Carmen Guillaume, por inescrutables razones, siempre había sido una sombra al lado de Aparicio –tan luego ella, que luchó a brazo partido en sus años juveniles por tener un título profesional, a contrapelo de quiénes la querían dentro de cuatro paredes, atosigada por las labores domésticas.

Sabido es que los pueblos pequeños suelen ser conservadores en muchos aspectos: su padre –Elpidio Guillaume, pequeño productor agrícola– se esforzaba por hacer que no les faltara nada, más carecía de tacto a la hora de tratar con las mujeres de su familia (raras veces intercambiaba palabras con su esposa e hija, y con frecuencia sentenciaba que hubiera preferido que Antonia concibiera un varón, para poder charlar con alguien durante las ingestas diarias).

Atemperaba la áspera atmósfera, su madre, Antonia Castillo, mujer de una dulzura y paciencia envidiables, especialmente para vincularse con alguien como Elpidio. ¡Antonia sí que hacía gala de buen ingenio a la hora de buscar temas de conversación o poner un poco de vida en aquel aposento, tan parecido, ora a un infierno, ora a un ‘lar de paz’!

La sistemática indiferencia presencial de Elpidio, sumada a sus ocasionales intervenciones sarcásticas, continuaron haciendo poco tolerable la adolescencia de Carmen, luego del fallecimiento de Antonia. Lo único que le ayudaba a ‘digerir’ aquel maltrato, eran los rigores y horarios de las labores de granjera: lo que debió constituir un castigo a su condición de género, templó su carácter en función de lo que vendría luego.

El hacendado no puso objeciones a sus deseos de estudiar medicina, pero tampoco le financio la carrera. La tarea de auto–sustentarse atrasó notablemente su graduación, y el día en que recibió el diploma, le envió una carta para comunicarle que era la sobreviviente de un parto múltiple, y que se arrepentía de haberle deseado la muerte, –aunque debía comprender la preferencia de un padre, por su primogénito varón. Legaría la mayor parte de su herencia al primo hermano– que sería ingeniero agrónomo y entendería de las cuestiones del campo.

A pesar de comenzar a ejercer la profesión de psiquiatra a una edad madura, no pudo evitar la confrontación a que la sometió su padre, en virtud del anticuado consentimiento que antaño era imprescindible solicitar al progenitor para contraer matrimonio. Tampoco la indigna carga de asumir el repudio filial ante la ‘necesaria empresa’ de cubrir la esterilidad de su marido Víctor Aparicio.

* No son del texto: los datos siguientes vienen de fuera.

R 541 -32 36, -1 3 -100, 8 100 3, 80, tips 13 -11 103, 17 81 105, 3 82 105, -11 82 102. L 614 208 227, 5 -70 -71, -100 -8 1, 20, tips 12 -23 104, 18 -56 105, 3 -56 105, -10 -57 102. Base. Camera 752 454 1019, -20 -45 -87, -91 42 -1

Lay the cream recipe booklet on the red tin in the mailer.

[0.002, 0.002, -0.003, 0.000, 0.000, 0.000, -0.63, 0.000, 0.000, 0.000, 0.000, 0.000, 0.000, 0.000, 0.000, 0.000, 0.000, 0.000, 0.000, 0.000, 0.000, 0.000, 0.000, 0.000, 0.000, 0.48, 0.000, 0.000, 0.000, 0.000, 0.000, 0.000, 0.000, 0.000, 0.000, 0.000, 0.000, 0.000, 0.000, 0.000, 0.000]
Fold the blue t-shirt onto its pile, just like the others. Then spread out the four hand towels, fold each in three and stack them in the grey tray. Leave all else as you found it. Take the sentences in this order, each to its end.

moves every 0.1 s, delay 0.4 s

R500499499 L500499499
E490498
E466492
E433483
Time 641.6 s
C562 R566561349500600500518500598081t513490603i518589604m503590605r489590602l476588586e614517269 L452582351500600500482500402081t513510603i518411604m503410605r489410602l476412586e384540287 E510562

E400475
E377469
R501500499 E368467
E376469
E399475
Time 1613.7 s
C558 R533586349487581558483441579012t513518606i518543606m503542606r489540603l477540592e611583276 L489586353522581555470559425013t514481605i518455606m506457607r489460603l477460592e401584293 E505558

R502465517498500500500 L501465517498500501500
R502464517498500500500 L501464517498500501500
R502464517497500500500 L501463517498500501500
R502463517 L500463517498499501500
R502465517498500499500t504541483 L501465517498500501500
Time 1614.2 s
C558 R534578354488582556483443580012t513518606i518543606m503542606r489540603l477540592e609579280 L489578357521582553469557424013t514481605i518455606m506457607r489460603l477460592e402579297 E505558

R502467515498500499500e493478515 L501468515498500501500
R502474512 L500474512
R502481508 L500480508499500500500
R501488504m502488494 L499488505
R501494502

Pero lo que nunca imaginó, es que el destino la pondría de una manera bastante singular ante la posibilidad de adoptar.

Víctor Aparicio

La relación de Víctor Aparicio con Rogelio Danilo –el padre biológico de Samanta– había transcurrido por carriles conflictivos.

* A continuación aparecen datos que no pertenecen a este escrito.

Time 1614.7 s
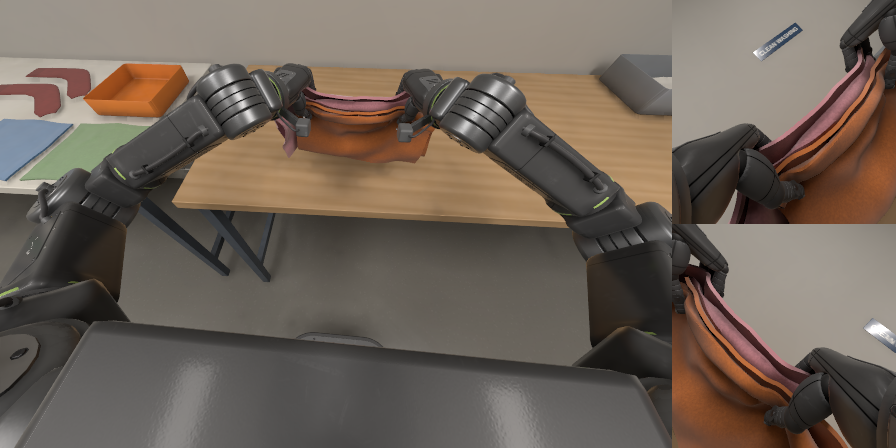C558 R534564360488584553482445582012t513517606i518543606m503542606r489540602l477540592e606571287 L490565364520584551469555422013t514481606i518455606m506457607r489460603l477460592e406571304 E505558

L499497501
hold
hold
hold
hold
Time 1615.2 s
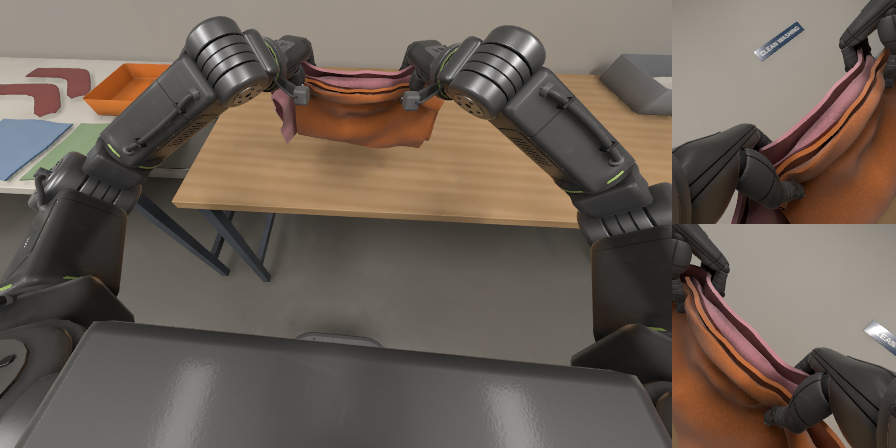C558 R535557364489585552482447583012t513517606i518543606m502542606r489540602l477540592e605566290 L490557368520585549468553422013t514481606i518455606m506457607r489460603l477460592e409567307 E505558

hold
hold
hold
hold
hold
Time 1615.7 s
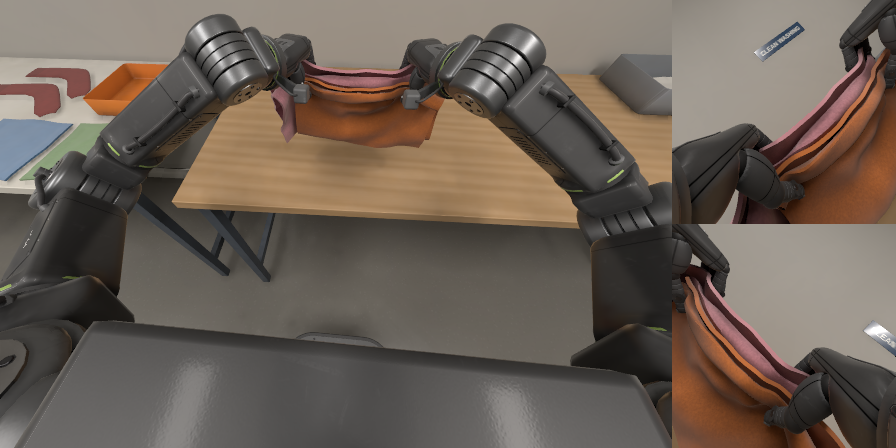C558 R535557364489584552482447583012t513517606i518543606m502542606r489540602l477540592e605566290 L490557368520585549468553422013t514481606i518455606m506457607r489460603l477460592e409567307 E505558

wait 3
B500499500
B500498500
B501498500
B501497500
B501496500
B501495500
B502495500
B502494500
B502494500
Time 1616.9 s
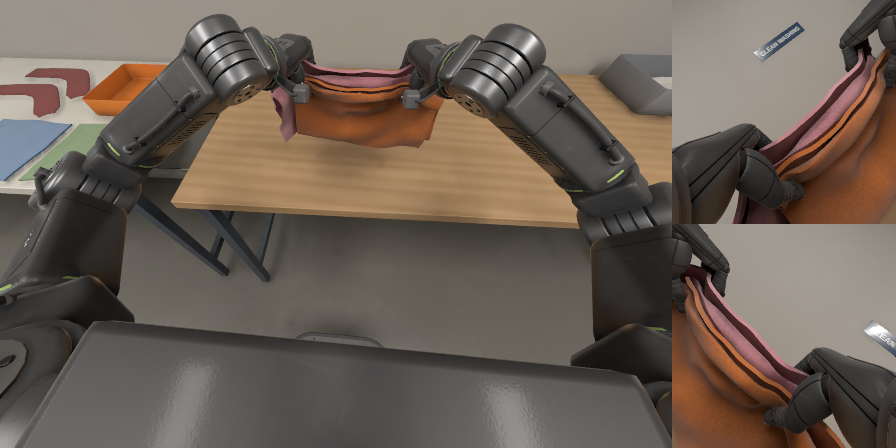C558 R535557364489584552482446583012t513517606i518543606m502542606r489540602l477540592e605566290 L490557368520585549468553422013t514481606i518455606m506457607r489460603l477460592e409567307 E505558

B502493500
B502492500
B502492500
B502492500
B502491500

Aparicio estaba seguro que el tiempo le daba la razón. El actual formato institucional respondía a planteos moderados y conservadores, demostrando la inutilidad de lo que él llamaba ‘ideario progresista obsoleto’. Aunque lo que más escandalizaba al viejo psiquiatra, era el ‘desparpajo’ con que su colega había abandonado el hospital público para lucrar en el sector privado: después de ‘escandalizarse por la pérdida de una oportunidad histórica de revolucionar la psiquiatría’, Danilo tuvo el ‘descaro’ de abrir un centro de atención particular, practicando la más ortodoxa de las terapéuticas psiquiátricas, con pingües ganancias.

Aparicio renegaba de su suerte: provenir de una humilde familia y terminar sus días como un desconocido burócrata, tras llevar una vida consecuente en lo personal y profesional, tanto en la esfera privada como en la pública, era poco menos que injusto. Sí, la vida había premiado al oportunista, al demagogo, al incoherente más vil y escandaloso.

Los aplausos que Danilo ‘cosechaba’ en las Conferencias Internacionales, servían para garantizar las ventas de las editoriales que publicaban tales oquedades. La imperiosa necesidad de compensar la irritación que le causaba esta especie de ‘Oda a la Patraña Sico–higiénica’, le impedía a Aparicio negarse a recibir las visitas de Danilo, pues, en ellas, el ex alborotador padecía su derrota moral, al recibir de su colega la detractora admiración de documentos que en la actualidad solo servían para construir brillantes castillos en el aire! ¡Oh, cuánto disfrutaba aquello!

Uno de los tantos jueves en que Aparicio visitaba a Carmen, mientras leía un libro de Jack London, recordó la noche en la que, en medio de una copiosa lluvia, viajaban a bordo de su Peugeot 505 con Rogelio Danilo, rumbo a aquel congreso en la ciudad de Córdoba. Después de ocho años, aún no podía olvidar el suceso que había alterado el orden regular de sus vidas: en un determinado momento, intentó pasar a un vehículo, cuando se cruzó de frente un camión a alta velocidad, encandilándolo con sus faros delanteros. Ciego, solo atinó a virar hacia la pastura lateral de la banquina, en la que también existía un pequeño bosque artificial de eucaliptus: se arrojaron del auto, sufriendo traumatismos leves. Por alguna razón, la puerta de Rogelio Danilo no logró abrirse y el auto colisionó contra uno de los árboles, provocando el inmediato deceso del profesional.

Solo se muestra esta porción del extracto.